Метель завязалась не на шутку. Косая штриховка густо неслась перед стеклом в свете фар. Огни едва раздвигали этот шевелящийся занавес. Ничего не было видно, и, чтобы на что-нибудь не наскочить, Надточиев, осторожно ведя машину, высунулся из бокового окошка и слушал, как из снежной мглы доносились до него разговоры, смех, растрепанная ветром мелодия.
— Да, Бурун, не везет нам, старина. Мы не увидим даже ее окошка и не скажем ей из машины: «Спокойной ночи». Вот так-то...
Снег шел крупный, влажный, липкий. Чувствовалось: метель предвесенняя.
12
Набережная — это уже не название на архитектурном плане. Это ряд хорошеньких деревянных домиков, стоящих на расстоянии друг от друга. Их крылечки, калитки палисадников ведут на проезд, вдоль которого сейчас шеренгой стояли молодые, только что переселившиеся из тайги лиственницы. Балконы и терраски домиков, располагавшиеся с другой стороны, пока что выходили на лес, сбегавший в долину. Но глаз романтиков, строивших город, уже нареченный народной молвой Дивноярском, видел здесь южный берег нового, Сибирского моря.
Так вот в дом № 2, что стоял по Набережной рядом с домом Петиных, и перебрался из своей палатки начальник строительства вместе со своим «верным Личардой» Петровичем, как именовал его Сакко Надточиев.
— Как прикажете обставить? — спрашивал Толькидлявас, радуясь возможности наконец-то развернуться.
— А, как хочешь! — отмахнулся Литвинов.
На строительстве были горячие дни. С верховьев сообщали: приближался паводок. И, как всегда в таких случаях, сразу обнаружилось: тут недоделано, там не готово, в третьем месте — из затопляемой зоны не вывезен материал, в четвертом — не отведены машины. Литвинов только побросал в ладони связку врученных ему ключей и добавил:
— Покумекайте там что-нибудь с Петровичем. Не до того мне.

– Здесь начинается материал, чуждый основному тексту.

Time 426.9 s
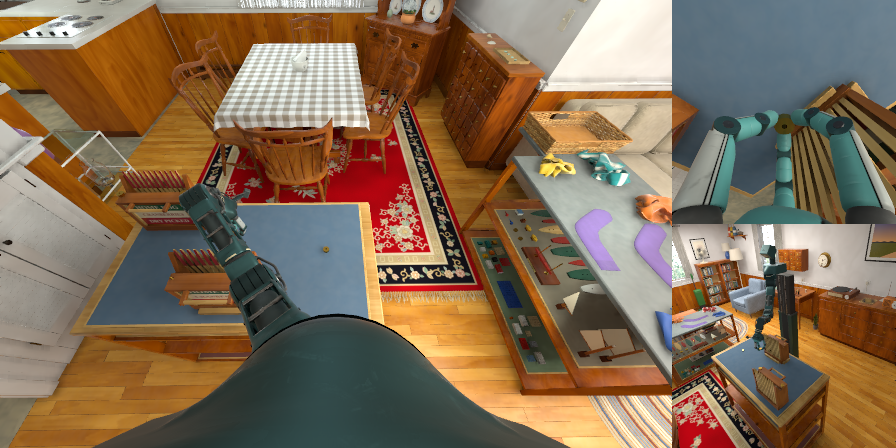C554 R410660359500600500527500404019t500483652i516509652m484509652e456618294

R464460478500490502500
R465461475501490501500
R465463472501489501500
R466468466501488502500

И Толькидлявас с Петровичем покумекали. Когда ночью, усталый, занятый все теми же весенними хлопотами, Литвинов открыл еще туго отворявшуюся дверь и по скрипевшим половицам вошел в свой дом, он увидел всю ту роскошь, которую в свое время так безжалостно повытаскала на террасу Дина Васильевна Петина.
Стены, крашенные по трафарету «под муар», занавеси и портьеры тяжелого рытого бархата, полированное дерево. На стенах весь классический набор живописных копий в тяжелых золотых рамах. И конечно же шишкинское «Утро в сосновом лесу», и конечно же перовские «Охотники на привале». Имелась и «Незнакомка» Крамского. На копии была даже сделана, так сказать, «поправка на современность», и дама в роскошном ландо сидела на фоне... гостиницы «Москва». На самом видном месте висело конечно же оригинальное полотно «Счастливая старость».